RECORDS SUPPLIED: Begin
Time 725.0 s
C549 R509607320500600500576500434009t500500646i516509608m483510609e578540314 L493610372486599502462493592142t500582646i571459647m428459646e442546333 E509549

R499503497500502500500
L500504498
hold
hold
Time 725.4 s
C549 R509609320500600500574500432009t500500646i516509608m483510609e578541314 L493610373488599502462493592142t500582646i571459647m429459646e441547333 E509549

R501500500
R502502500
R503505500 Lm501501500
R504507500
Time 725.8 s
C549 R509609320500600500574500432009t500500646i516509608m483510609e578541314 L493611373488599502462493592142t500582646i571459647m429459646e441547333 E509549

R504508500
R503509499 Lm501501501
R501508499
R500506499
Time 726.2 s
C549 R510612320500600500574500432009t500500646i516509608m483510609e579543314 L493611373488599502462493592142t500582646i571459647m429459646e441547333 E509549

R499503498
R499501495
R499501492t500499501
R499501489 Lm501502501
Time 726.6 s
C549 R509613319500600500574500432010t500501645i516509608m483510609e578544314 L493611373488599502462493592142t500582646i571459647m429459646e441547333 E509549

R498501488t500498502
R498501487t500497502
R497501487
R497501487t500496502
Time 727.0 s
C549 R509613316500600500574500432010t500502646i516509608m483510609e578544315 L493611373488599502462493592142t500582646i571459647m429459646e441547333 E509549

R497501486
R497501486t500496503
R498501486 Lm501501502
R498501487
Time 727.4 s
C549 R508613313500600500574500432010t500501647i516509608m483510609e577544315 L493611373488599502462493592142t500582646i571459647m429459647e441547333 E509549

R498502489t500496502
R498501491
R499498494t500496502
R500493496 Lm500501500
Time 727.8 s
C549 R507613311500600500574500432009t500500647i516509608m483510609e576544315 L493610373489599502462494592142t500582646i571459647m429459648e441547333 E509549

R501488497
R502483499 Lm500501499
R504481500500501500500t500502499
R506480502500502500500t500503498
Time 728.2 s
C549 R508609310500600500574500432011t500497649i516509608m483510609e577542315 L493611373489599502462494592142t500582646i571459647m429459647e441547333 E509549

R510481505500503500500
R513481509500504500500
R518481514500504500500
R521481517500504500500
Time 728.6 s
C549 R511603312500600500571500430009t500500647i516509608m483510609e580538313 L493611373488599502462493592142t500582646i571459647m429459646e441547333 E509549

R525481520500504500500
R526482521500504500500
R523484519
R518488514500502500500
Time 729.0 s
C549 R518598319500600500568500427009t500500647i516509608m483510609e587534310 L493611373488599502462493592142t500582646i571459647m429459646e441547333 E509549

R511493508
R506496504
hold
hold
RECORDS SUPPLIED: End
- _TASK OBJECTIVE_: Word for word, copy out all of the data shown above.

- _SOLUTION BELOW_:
Time 725.0 s
C549 R509607320500600500576500434009t500500646i516509608m483510609e578540314 L493610372486599502462493592142t500582646i571459647m428459646e442546333 E509549

R499503497500502500500
L500504498
hold
hold
Time 725.4 s
C549 R509609320500600500574500432009t500500646i516509608m483510609e578541314 L493610373488599502462493592142t500582646i571459647m429459646e441547333 E509549

R501500500
R502502500
R503505500 Lm501501500
R504507500
Time 725.8 s
C549 R509609320500600500574500432009t500500646i516509608m483510609e578541314 L493611373488599502462493592142t500582646i571459647m429459646e441547333 E509549

R504508500
R503509499 Lm501501501
R501508499
R500506499
Time 726.2 s
C549 R510612320500600500574500432009t500500646i516509608m483510609e579543314 L493611373488599502462493592142t500582646i571459647m429459646e441547333 E509549

R499503498
R499501495
R499501492t500499501
R499501489 Lm501502501
Time 726.6 s
C549 R509613319500600500574500432010t500501645i516509608m483510609e578544314 L493611373488599502462493592142t500582646i571459647m429459646e441547333 E509549

R498501488t500498502
R498501487t500497502
R497501487
R497501487t500496502
Time 727.0 s
C549 R509613316500600500574500432010t500502646i516509608m483510609e578544315 L493611373488599502462493592142t500582646i571459647m429459646e441547333 E509549

R497501486
R497501486t500496503
R498501486 Lm501501502
R498501487
Time 727.4 s
C549 R508613313500600500574500432010t500501647i516509608m483510609e577544315 L493611373488599502462493592142t500582646i571459647m429459647e441547333 E509549

R498502489t500496502
R498501491
R499498494t500496502
R500493496 Lm500501500
Time 727.8 s
C549 R507613311500600500574500432009t500500647i516509608m483510609e576544315 L493610373489599502462494592142t500582646i571459647m429459648e441547333 E509549

R501488497
R502483499 Lm500501499
R504481500500501500500t500502499
R506480502500502500500t500503498
Time 728.2 s
C549 R508609310500600500574500432011t500497649i516509608m483510609e577542315 L493611373489599502462494592142t500582646i571459647m429459647e441547333 E509549

R510481505500503500500
R513481509500504500500
R518481514500504500500
R521481517500504500500
Time 728.6 s
C549 R511603312500600500571500430009t500500647i516509608m483510609e580538313 L493611373488599502462493592142t500582646i571459647m429459646e441547333 E509549

R525481520500504500500
R526482521500504500500
R523484519
R518488514500502500500
Time 729.0 s
C549 R518598319500600500568500427009t500500647i516509608m483510609e587534310 L493611373488599502462493592142t500582646i571459647m429459646e441547333 E509549

R511493508
R506496504
hold
hold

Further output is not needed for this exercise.